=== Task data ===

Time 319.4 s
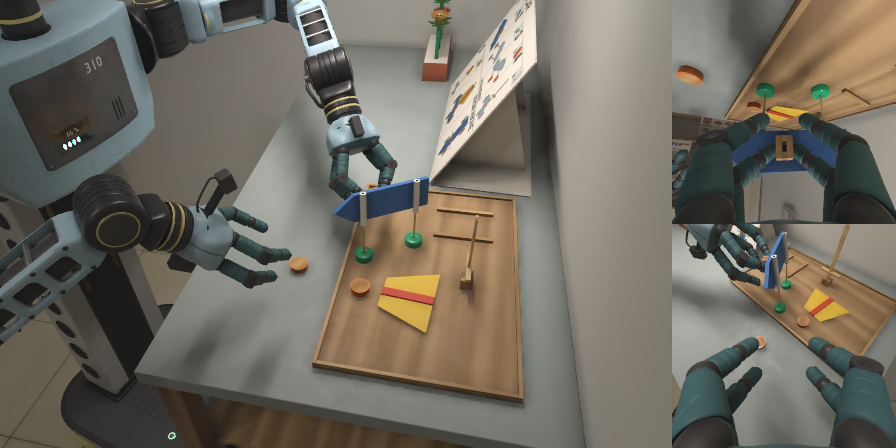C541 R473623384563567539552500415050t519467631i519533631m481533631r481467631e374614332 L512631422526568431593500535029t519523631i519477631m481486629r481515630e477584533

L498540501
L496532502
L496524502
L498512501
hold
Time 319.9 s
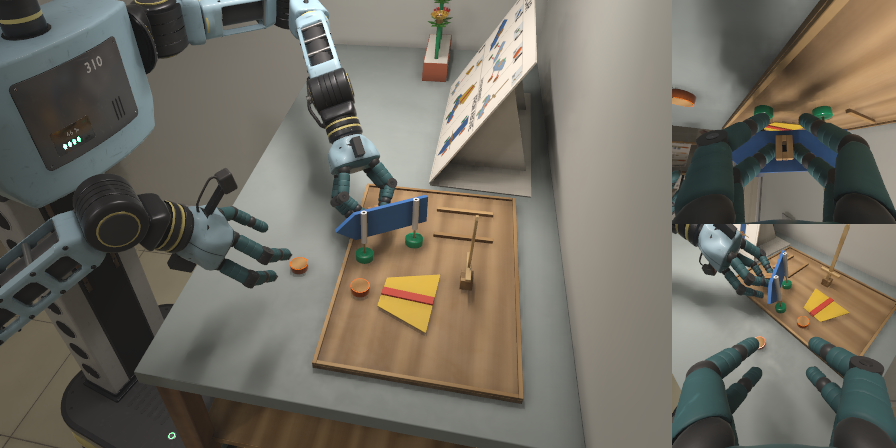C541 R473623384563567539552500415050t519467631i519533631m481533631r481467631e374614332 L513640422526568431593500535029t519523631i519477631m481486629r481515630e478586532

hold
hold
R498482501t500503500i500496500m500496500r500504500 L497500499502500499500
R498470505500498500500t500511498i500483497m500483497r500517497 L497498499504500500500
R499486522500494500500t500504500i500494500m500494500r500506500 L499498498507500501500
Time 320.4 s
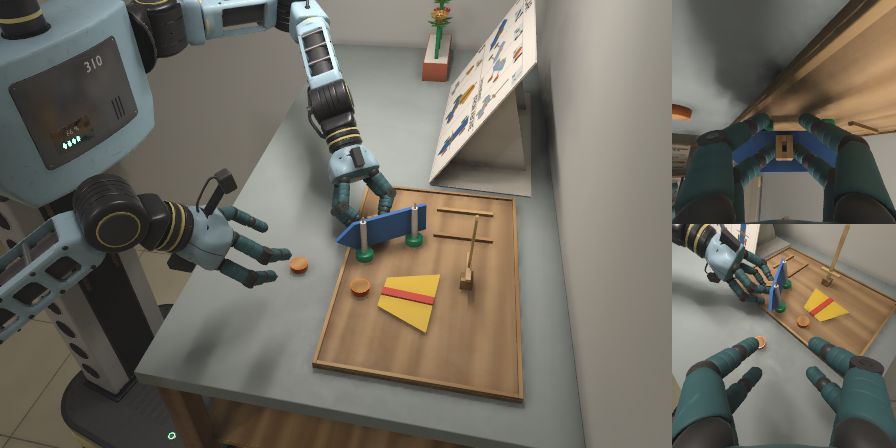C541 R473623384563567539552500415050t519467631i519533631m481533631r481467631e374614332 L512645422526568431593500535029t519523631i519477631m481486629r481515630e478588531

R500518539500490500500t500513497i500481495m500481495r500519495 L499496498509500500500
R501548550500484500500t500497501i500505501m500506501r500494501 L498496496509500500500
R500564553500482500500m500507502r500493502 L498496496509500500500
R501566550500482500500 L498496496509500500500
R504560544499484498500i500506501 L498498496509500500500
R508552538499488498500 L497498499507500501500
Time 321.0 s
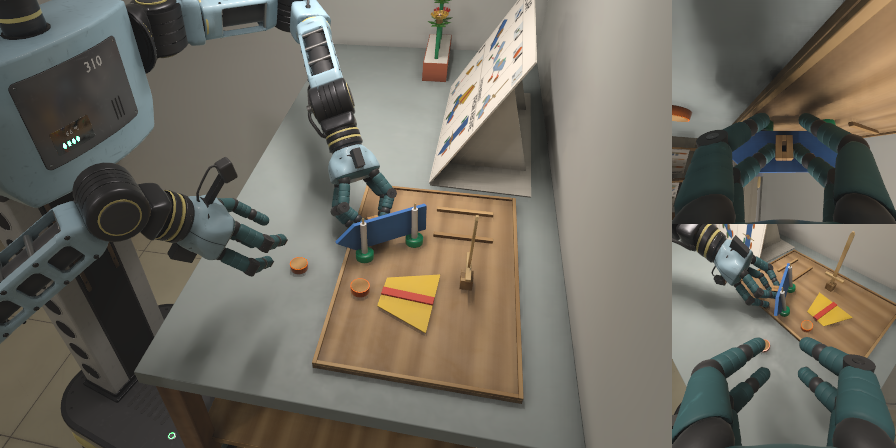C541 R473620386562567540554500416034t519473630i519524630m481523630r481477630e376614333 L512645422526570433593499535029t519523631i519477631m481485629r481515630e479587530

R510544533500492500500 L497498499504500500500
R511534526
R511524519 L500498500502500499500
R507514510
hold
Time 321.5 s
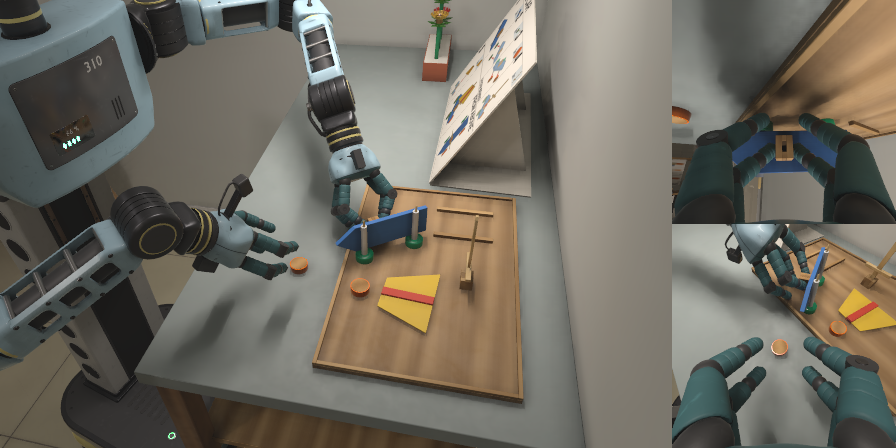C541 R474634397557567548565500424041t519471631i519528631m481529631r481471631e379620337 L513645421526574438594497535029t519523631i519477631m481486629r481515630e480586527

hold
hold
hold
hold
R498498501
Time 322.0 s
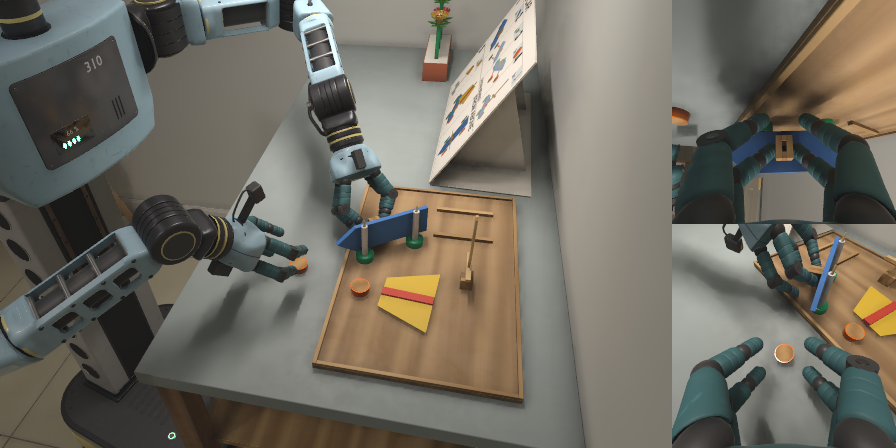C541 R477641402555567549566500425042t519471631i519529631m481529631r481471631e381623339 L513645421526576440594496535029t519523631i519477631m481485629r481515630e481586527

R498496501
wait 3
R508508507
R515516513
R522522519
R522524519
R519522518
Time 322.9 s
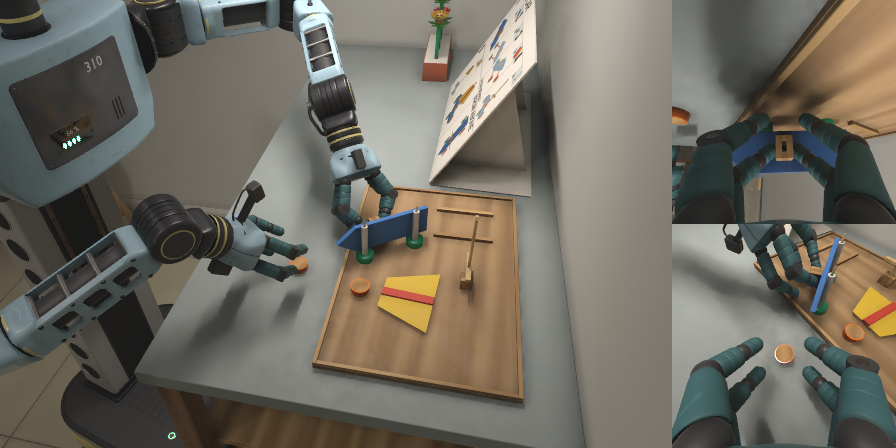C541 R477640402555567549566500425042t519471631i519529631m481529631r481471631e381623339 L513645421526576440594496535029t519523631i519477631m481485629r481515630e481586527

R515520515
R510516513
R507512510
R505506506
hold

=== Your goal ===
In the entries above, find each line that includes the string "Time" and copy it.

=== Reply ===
Time 319.4 s
Time 319.9 s
Time 320.4 s
Time 321.0 s
Time 321.5 s
Time 322.0 s
Time 322.9 s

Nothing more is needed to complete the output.